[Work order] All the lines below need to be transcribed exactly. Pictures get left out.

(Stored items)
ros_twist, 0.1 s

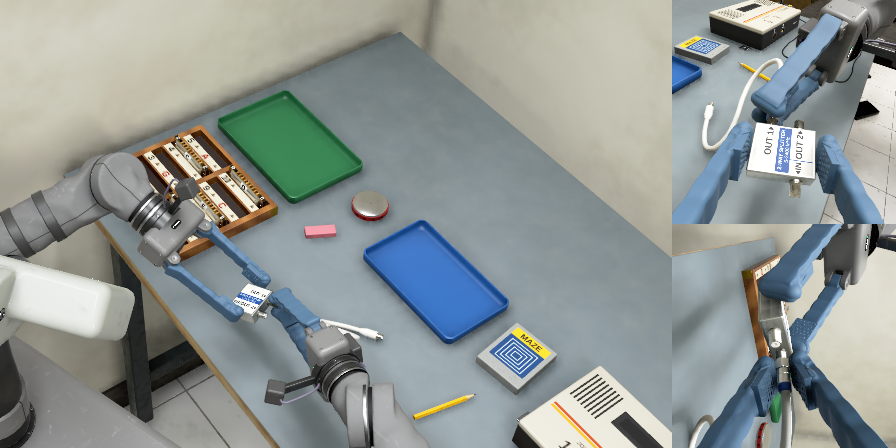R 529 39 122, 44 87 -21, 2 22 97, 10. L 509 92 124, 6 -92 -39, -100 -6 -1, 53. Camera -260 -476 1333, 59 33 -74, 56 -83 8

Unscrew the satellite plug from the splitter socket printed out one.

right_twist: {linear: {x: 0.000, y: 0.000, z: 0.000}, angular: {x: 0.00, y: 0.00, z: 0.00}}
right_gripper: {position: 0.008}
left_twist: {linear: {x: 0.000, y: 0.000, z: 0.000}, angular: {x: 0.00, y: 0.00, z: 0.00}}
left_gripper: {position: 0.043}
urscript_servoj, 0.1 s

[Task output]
ros_twist, 0.1 s

R 529 39 122, 44 87 -21, 2 22 97, 10. L 509 92 124, 6 -92 -39, -100 -6 -1, 53. Camera -260 -476 1333, 59 33 -74, 56 -83 8

Unscrew the satellite plug from the splitter socket printed out one.

right_twist: {linear: {x: 0.000, y: 0.000, z: 0.000}, angular: {x: 0.00, y: 0.00, z: 0.00}}
right_gripper: {position: 0.008}
left_twist: {linear: {x: 0.000, y: 0.000, z: 0.000}, angular: {x: 0.00, y: 0.00, z: 0.00}}
left_gripper: {position: 0.043}
urscript_servoj, 0.1 s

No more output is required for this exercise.